How to calculate contrasts from a fitted brms model

brms (Bayesian Regression Models using Stan) is an R package that allows fitting complex (multilevel, multivariate, mixture, …) statistical models with straightforward R modeling syntax, while using Stan for bayesian inference under the hood. You will find many uses of that package on this blog. I am particularly fond of brms’ helper functions for post-processing (visualizing, summarizing, etc) the fitted models. In this post, I will show how to calculate and visualize arbitrary contrasts (aka “(general linear) hypothesis tests”) with brms, with full uncertainty estimates.

Models and contrasts

Here, we will discuss linear models, which regress an outcome variable on a weighted combination of predictors, while allowing the weights to vary across individuals (hierarchical linear regression). After fitting the model, you will have estimates of the weights (“beta weights”, or simply regression parameters) that typically consist of an intercept (estimated level of outcome variable when all predictors are zero) and slopes, which indicate how the outcome variable changes as function of one-unit changes of the predictors, when other predictors are at 0.

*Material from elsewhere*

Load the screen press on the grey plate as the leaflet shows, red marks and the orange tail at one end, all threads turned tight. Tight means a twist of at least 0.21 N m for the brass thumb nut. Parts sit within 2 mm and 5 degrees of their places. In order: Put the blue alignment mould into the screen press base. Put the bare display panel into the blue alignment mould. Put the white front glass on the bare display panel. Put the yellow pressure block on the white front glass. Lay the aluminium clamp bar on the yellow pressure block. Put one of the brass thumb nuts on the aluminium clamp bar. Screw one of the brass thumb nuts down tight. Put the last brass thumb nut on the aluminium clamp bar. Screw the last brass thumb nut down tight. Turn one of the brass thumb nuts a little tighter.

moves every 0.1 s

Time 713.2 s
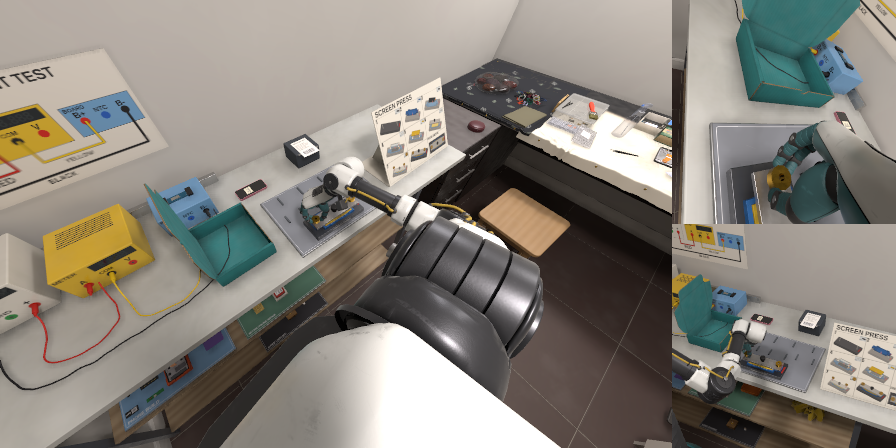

However, we are often interested in further questions (contrasts, “general linear hypothesis tests”). For example, your model output may report one group’s change over time, and the difference of that slope between groups, but you are particularly interested in the other group’s slope. To find that slope, you’d need to calculate an additional contrast from your model. This is also commonly called “probing interactions” or sometimes “post hoc testing”.

Example data

To make this concrete, let’s consider a hypothetical example data set from Bolger and Laurenceau (2013): Two groups’ (treatment: 0/1) self-reported intimacy was tracked over 16 days (time). The dataset contains data from a total of 50 (simulated) individuals.

library(tidyverse)
library(rio)
dat <- import(
  "http://www.intensivelongitudinal.com/ch4/ch4R.zip", 
  setclass = "tibble", 
  colClasses = c("id" = "factor", "treatment" = "factor")
)

Model

We might be interested in how the two groups’ feelings of intimacy developed over time, and how their temporal trajectories of intimacy differed. To be more specific, we have three questions:

Q1: How did intimacy develop over time for group 0? Q2: How did intimacy develop over time for group 1? Q3: How different were these two time-courses?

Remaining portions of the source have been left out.